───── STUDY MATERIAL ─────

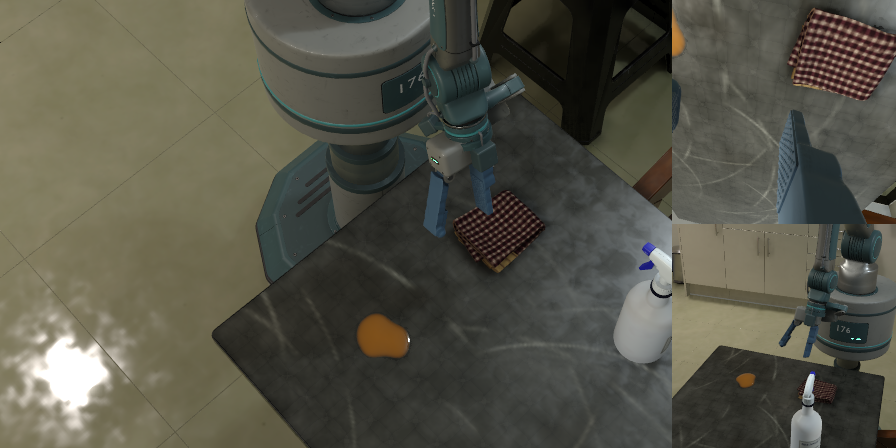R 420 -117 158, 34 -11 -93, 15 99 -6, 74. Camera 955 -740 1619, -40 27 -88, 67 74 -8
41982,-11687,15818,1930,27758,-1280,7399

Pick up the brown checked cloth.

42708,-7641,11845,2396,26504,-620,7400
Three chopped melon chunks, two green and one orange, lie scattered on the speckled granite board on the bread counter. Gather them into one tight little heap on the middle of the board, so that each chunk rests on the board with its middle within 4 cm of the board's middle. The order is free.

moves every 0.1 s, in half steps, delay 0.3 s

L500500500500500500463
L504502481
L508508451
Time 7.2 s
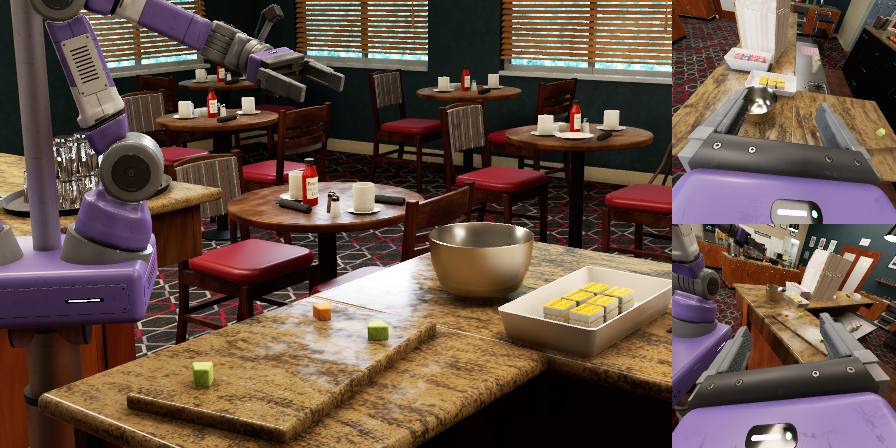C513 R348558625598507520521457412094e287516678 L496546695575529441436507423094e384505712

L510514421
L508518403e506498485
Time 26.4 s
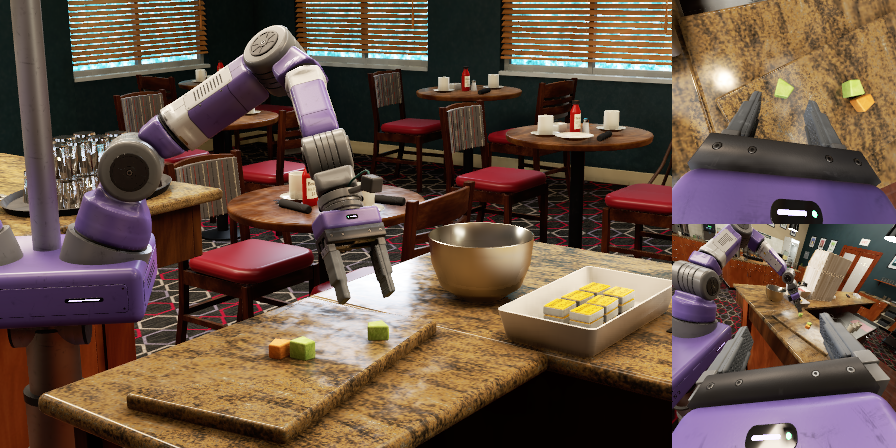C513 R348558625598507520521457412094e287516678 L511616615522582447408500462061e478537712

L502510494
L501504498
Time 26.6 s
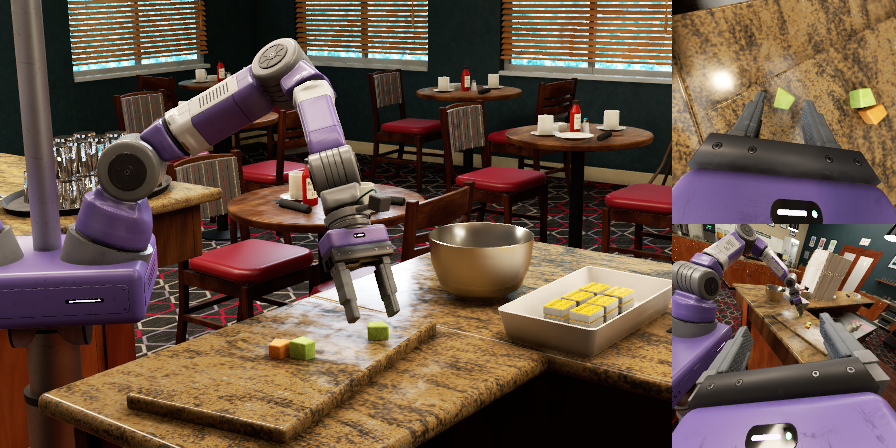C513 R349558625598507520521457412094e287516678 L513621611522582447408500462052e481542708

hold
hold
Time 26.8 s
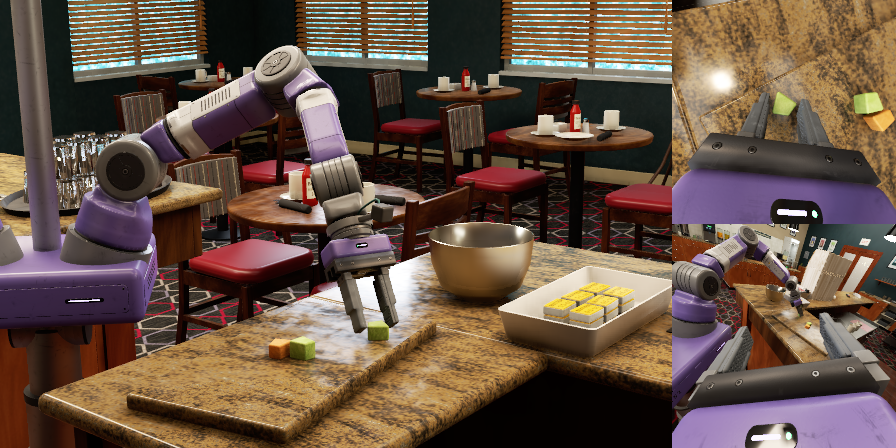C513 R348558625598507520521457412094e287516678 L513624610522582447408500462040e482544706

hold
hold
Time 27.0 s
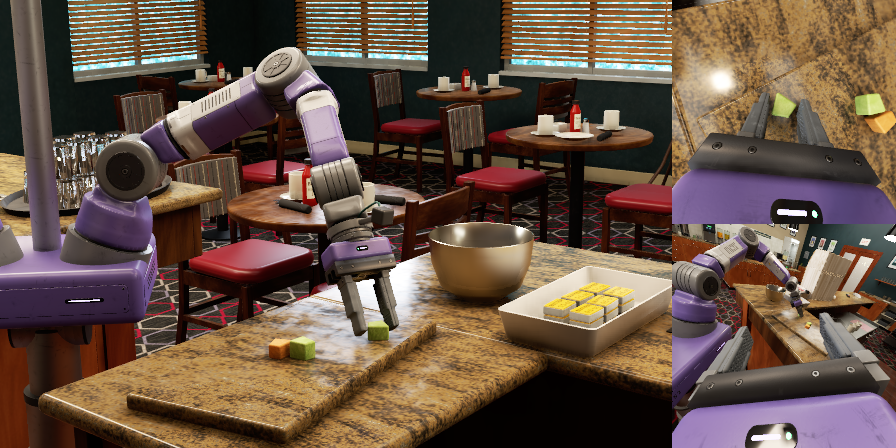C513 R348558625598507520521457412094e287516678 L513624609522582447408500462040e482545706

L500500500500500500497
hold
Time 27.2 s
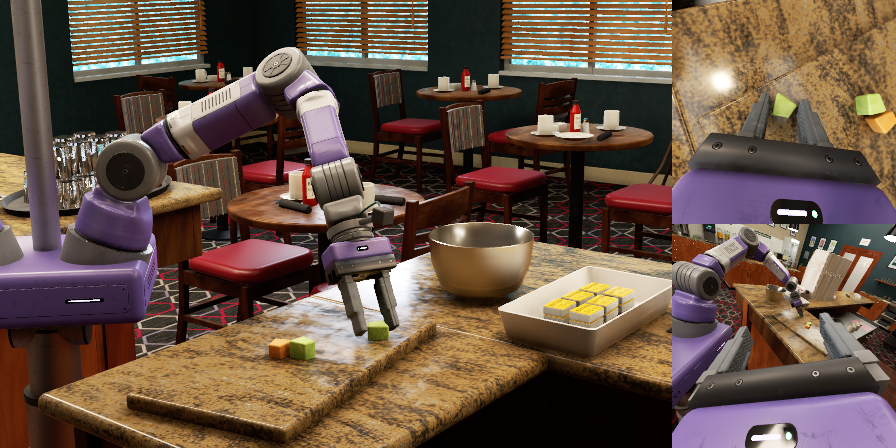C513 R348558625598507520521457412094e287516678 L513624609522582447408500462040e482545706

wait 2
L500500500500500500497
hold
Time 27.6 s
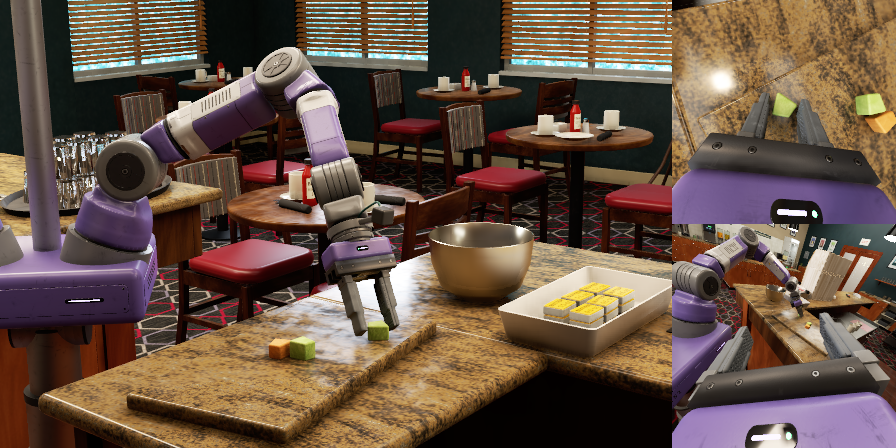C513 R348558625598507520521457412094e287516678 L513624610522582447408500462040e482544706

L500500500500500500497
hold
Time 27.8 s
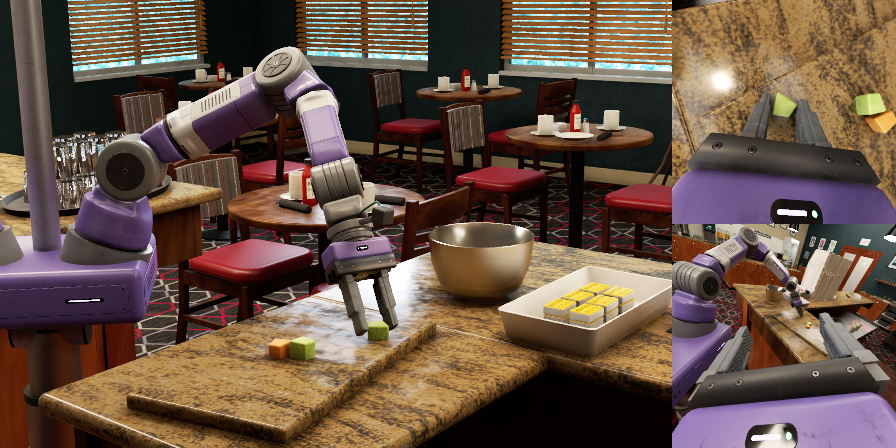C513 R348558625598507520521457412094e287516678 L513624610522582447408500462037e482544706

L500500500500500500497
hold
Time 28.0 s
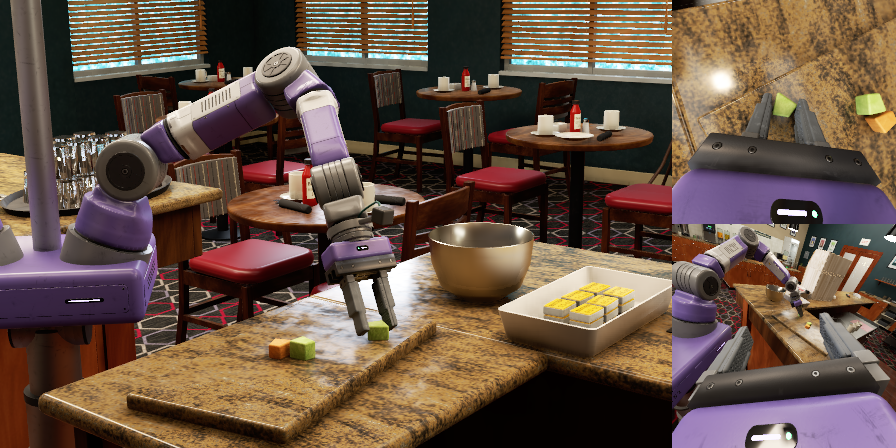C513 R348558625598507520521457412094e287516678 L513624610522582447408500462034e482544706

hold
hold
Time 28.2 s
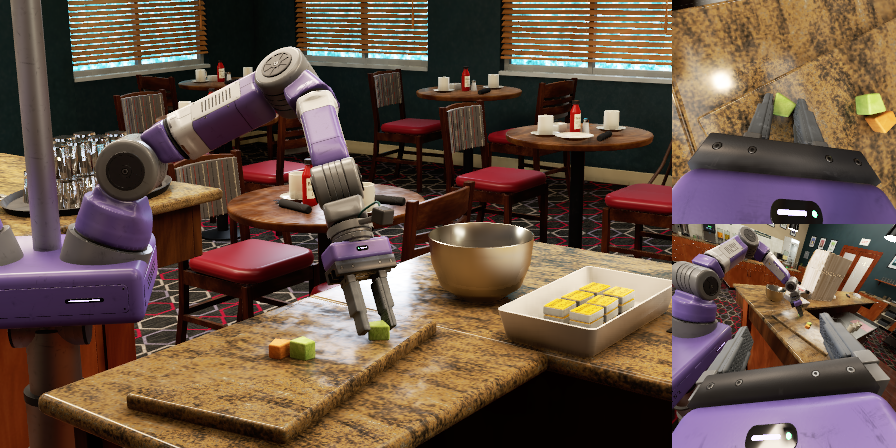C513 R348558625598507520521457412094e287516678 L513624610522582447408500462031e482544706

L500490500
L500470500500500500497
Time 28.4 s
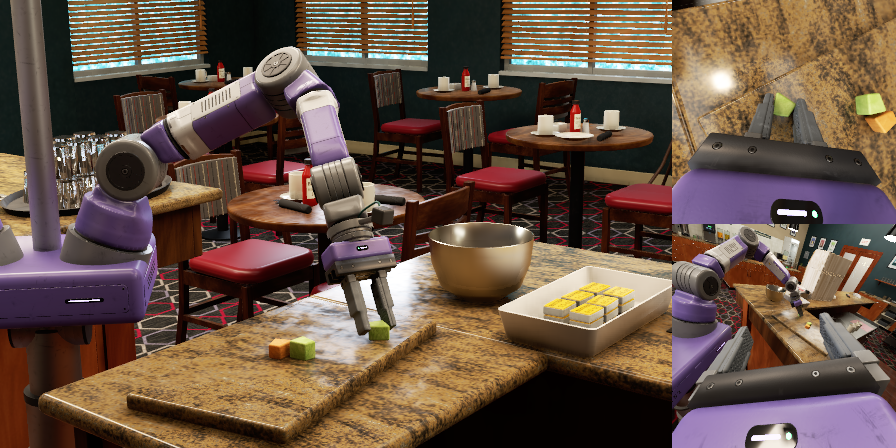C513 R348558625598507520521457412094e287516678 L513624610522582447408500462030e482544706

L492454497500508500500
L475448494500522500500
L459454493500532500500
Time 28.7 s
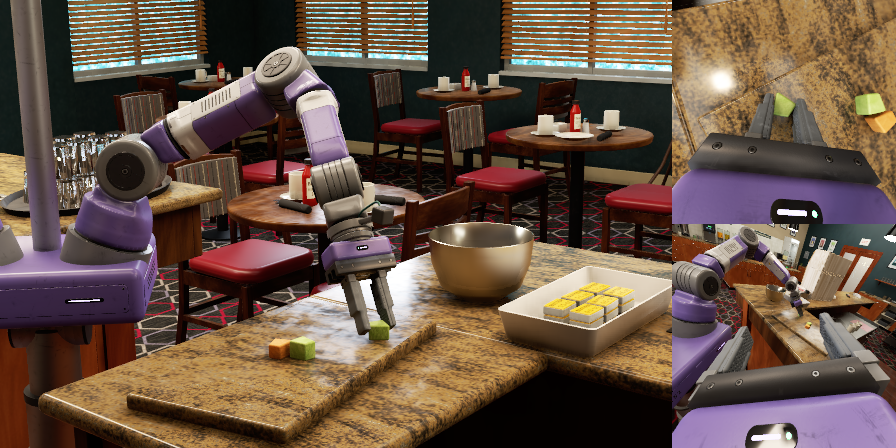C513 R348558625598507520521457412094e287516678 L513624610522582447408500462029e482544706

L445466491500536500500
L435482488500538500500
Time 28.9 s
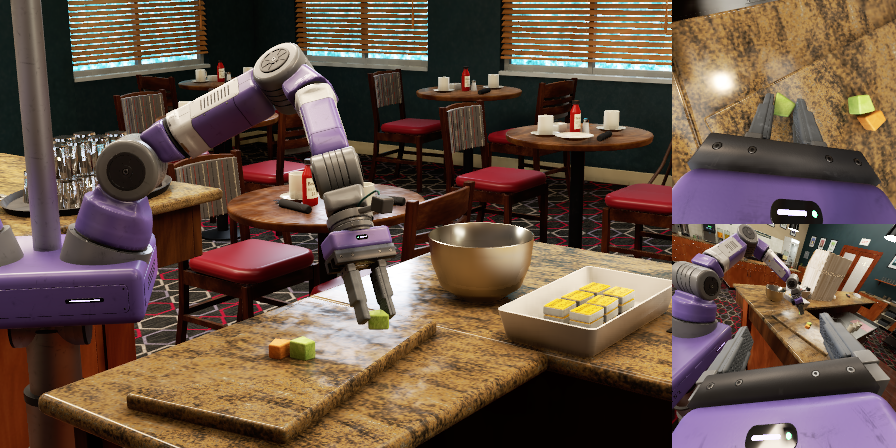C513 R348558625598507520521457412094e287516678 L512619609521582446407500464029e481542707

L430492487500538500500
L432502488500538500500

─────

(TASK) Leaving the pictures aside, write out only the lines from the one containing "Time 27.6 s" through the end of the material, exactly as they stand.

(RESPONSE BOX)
Time 27.6 s
C513 R348558625598507520521457412094e287516678 L513624610522582447408500462040e482544706

L500500500500500500497
hold
Time 27.8 s
C513 R348558625598507520521457412094e287516678 L513624610522582447408500462037e482544706

L500500500500500500497
hold
Time 28.0 s
C513 R348558625598507520521457412094e287516678 L513624610522582447408500462034e482544706

hold
hold
Time 28.2 s
C513 R348558625598507520521457412094e287516678 L513624610522582447408500462031e482544706

L500490500
L500470500500500500497
Time 28.4 s
C513 R348558625598507520521457412094e287516678 L513624610522582447408500462030e482544706

L492454497500508500500
L475448494500522500500
L459454493500532500500
Time 28.7 s
C513 R348558625598507520521457412094e287516678 L513624610522582447408500462029e482544706

L445466491500536500500
L435482488500538500500
Time 28.9 s
C513 R348558625598507520521457412094e287516678 L512619609521582446407500464029e481542707

L430492487500538500500
L432502488500538500500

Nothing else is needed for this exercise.